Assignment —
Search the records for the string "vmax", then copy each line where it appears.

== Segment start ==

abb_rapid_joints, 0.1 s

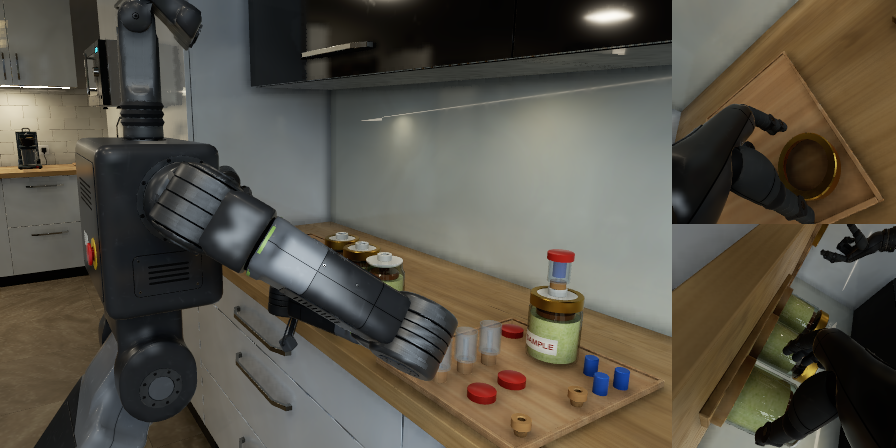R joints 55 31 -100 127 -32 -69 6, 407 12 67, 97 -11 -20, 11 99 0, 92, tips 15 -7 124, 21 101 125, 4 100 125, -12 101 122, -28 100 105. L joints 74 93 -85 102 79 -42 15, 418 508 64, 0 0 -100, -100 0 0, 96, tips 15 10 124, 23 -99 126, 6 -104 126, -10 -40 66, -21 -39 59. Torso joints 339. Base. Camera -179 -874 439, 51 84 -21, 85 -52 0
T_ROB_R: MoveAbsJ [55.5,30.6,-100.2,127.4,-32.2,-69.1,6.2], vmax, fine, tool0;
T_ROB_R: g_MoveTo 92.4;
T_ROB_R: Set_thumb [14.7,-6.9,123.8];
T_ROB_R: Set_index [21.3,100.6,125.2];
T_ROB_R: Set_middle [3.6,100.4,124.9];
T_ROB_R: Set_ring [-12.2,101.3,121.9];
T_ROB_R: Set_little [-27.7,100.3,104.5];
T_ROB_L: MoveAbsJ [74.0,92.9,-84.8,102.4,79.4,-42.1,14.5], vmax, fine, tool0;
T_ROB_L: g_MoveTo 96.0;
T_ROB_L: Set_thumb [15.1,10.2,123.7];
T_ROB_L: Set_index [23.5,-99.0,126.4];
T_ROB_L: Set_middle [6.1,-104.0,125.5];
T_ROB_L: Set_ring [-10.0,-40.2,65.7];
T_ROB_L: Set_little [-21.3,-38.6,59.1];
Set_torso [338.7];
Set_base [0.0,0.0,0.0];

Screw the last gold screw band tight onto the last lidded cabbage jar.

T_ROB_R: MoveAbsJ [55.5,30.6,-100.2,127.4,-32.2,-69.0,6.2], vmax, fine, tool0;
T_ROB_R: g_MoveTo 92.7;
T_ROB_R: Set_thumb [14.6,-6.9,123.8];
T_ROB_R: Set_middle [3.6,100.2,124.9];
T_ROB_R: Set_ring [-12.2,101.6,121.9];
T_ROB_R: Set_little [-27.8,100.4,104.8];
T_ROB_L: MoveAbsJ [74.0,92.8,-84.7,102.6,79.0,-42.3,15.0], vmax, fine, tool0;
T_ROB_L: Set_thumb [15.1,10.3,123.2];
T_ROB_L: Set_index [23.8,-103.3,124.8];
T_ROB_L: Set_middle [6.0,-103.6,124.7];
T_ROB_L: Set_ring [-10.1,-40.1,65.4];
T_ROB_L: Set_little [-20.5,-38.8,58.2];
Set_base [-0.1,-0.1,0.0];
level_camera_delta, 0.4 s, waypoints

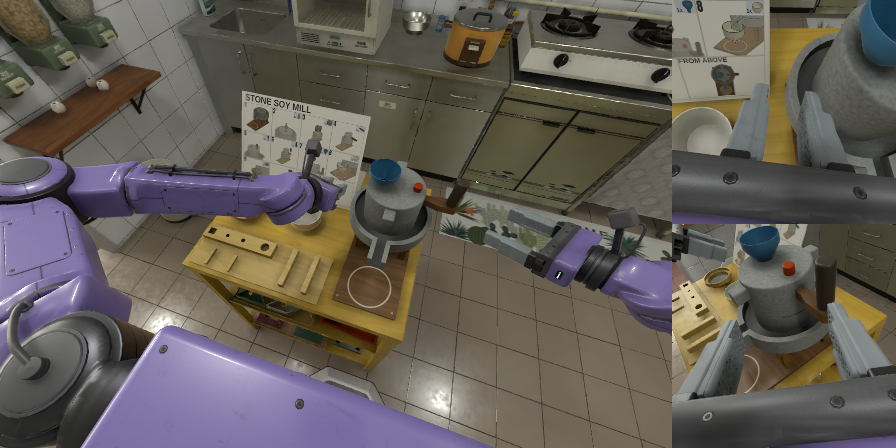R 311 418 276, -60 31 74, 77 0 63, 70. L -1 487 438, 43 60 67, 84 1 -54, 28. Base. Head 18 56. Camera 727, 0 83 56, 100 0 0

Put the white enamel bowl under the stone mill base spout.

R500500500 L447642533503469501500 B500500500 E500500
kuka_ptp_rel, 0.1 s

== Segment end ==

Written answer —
T_ROB_R: MoveAbsJ [55.5,30.6,-100.2,127.4,-32.2,-69.1,6.2], vmax, fine, tool0;
T_ROB_L: MoveAbsJ [74.0,92.9,-84.8,102.4,79.4,-42.1,14.5], vmax, fine, tool0;
T_ROB_R: MoveAbsJ [55.5,30.6,-100.2,127.4,-32.2,-69.0,6.2], vmax, fine, tool0;
T_ROB_L: MoveAbsJ [74.0,92.8,-84.7,102.6,79.0,-42.3,15.0], vmax, fine, tool0;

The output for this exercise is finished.